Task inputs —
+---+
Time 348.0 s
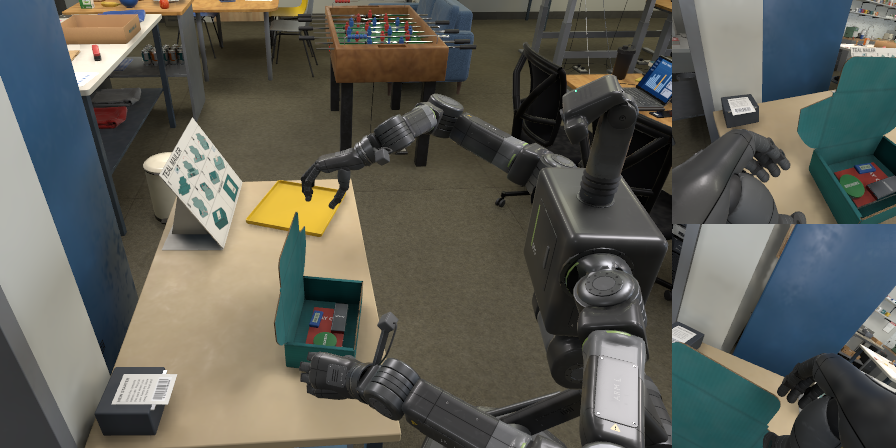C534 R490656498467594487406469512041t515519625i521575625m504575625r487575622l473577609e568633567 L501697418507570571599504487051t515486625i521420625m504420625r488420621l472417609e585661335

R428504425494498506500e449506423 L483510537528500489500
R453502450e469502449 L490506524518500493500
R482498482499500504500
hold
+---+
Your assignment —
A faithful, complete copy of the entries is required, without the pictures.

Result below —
Time 348.0 s
C534 R490656498467594487406469512041t515519625i521575625m504575625r487575622l473577609e568633567 L501697418507570571599504487051t515486625i521420625m504420625r488420621l472417609e585661335

R428504425494498506500e449506423 L483510537528500489500
R453502450e469502449 L490506524518500493500
R482498482499500504500
hold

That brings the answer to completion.